The excerpt inGranta’s collection, ‘Tomorrow’, has been taken from your forthcoming novel. A little about the story and the book.

This is a book I’ve been writing for some years, in different ways, trying to piece it together. It’s basically about a group of characters living from 1999 to the present day. I think we’ve been through a massive revolution in this time — the Digital Era — and we are still struggling to get to grips with the effects of this revolution on consciousness. I grew up reading American and European modernists like Virginia Woolf, T.S. Eliot, James Joyce and they were all labouring to understand the revolutions of the modernist era, the transformations of consciousness incurred by the rise of global super-cities and new technologies of flight, the moving image and so on. And I was very influenced by the modernists and still am. But I think we’ve now been through an equally seismic revolution with the digital era and it has had a massive effect on how we experience the world, and it’s fascinating to think about how to express some of this in the novel. And I am interested in people passing through time, like most novelists. So I am letting the characters run off in their various directions and seeing what happens. There are some parallel realities in it too, at the moment.

You are three novels down, on to your fourth one, and you've been writing for years. Now you find yourself on the list ofGranta’s Best of Young British Novelists. What does that mean to you?

It’s wonderful. I grew up reading novelists from earlier lists — Will Self, A.L. Kennedy, Martin Amis, Jeanette Winterson, Julian Barnes, Louis de Bernieres, Rachel Cusk — and I was always aware of the Granta list. But, of course, you never expect to be on these sorts of lists, because these things are not yours to demand. So I was not expecting it, at all, and I was genuinely delighted.

You also hope it will encourage publishers to take a risk with your writing when you experiment or write books that don’t strike them as automatically commercial. So all such forms of professional recognition are delightful in themselves but you also hope they translate into greater creative freedom as well.

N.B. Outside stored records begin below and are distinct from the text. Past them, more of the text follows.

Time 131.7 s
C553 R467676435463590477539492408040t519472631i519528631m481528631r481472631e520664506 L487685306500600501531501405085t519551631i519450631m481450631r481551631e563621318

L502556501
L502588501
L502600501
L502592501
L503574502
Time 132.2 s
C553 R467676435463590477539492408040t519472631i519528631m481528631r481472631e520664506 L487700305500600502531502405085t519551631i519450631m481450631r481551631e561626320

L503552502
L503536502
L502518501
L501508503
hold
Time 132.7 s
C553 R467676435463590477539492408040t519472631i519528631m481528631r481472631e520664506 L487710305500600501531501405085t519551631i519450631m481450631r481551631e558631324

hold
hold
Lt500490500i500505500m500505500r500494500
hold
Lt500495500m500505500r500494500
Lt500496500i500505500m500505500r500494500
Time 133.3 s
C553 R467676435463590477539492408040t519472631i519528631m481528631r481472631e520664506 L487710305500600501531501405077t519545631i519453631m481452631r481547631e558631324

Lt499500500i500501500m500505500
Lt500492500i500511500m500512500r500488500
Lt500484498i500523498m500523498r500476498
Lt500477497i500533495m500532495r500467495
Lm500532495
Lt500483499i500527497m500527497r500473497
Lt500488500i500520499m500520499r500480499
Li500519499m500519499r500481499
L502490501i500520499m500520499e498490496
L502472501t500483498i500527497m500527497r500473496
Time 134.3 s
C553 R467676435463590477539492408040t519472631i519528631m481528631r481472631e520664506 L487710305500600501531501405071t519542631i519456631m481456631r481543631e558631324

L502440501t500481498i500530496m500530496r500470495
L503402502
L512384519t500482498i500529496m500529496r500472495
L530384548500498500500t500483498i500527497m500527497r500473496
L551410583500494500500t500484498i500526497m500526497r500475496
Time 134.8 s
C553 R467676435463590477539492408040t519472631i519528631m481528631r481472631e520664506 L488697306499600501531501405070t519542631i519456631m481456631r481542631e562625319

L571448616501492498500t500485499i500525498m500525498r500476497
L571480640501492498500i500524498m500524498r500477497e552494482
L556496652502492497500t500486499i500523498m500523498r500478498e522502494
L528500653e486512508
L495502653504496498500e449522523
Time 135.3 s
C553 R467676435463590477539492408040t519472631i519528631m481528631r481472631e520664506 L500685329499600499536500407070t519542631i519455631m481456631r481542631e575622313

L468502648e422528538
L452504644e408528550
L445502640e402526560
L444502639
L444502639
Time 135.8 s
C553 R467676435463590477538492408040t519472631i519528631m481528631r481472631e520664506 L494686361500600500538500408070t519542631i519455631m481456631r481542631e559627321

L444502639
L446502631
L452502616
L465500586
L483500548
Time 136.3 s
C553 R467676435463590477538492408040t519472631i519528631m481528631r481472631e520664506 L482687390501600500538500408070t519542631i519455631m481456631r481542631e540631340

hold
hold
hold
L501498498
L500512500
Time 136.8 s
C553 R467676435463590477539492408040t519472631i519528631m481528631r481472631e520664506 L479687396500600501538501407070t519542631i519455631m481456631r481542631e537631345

It will also be very interesting to see how the 2013 generation of Granta BOYBN fares in the changing climate of global publishing. We know how previous generations have fared and so it will be an interesting point of comparison, as the contemporary discussion is very much about the demise of publishing and the end of creative copyright online and the new conditions for the creative classes — filmmakers, musicians, writers — who used to live from monies earned from their creative copyright.

One of the greatest pleasures of it all though has been the opportunity to travel and to meet audiences in India, China, Europe, North America and, soon, I'll be in South America too.